Now is the time of Christmas

Yes, it is, it’s that time of year.

Now there’s a misconception out there about Christmas, shared by many misty-eyed nostalgists of the golden days of yore (with whom, regular readers of Sweettenorbull may have noticed, I have a pronounced sympathy) that Christmas before the mid-Twentieth Century was an inherently tasteful thing, all about celebrating the birth of our Saviour through carol singing, church services, and the giving and receiving of modest gifts, often mere oranges. After the Second World War and the Sixties, Christmas became ever more commercial, hedonistic and materialistic, despite endless, desperate pleas by newspaper columnists and pious school teachers exhorting us to remember the true meaning of Christmas. So goes the misty-eyed nostalgist’s general view of events.

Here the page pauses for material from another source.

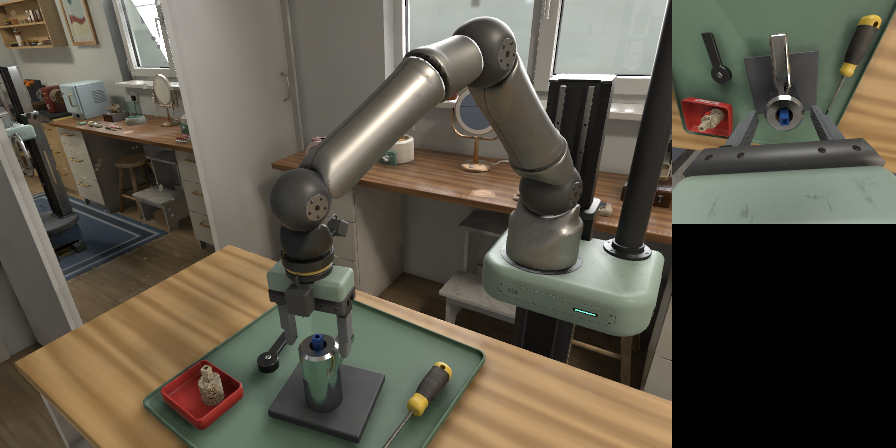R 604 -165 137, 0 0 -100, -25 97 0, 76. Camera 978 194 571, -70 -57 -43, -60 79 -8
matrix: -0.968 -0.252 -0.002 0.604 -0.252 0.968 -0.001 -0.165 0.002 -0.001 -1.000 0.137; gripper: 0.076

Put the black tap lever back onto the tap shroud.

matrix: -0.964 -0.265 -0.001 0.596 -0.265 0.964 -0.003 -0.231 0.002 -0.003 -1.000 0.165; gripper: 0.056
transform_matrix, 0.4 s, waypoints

But we misty-eyed nostalgists of the golden days of yore will have to go hang, because, as this poem proves, Christmas has always brought out the bawd in those inclined to bawdiness. Here’s how they partied in the early sixteenth century:

 

Make we mery bothe more and lasse

For now is the time of Christimas.

Let no man cum into this hall,

Grome, page, nor yet marshall,

But that sum sport he bring withal,

For now is the time of Christmas.

If that he say he cannot sing

Sum oder sport then let him bring

That it may please at this festing,

For now is the time of Christmas.

If he say he can nought do,

Then for my love aske him no mo,

But to the stockes then let him go,

For now is the time of Christmas.

 (anon) Selected from ‘Medieval English Lyrics’, Faber and Faber 1991, Ed. R.T. Davies

Come to think of it, that does rather get me in the mood for Christmas. I don’t know – maybe it was the threat of the stocks that did it. It beats ‘Last Christmas’ hands down, anyway.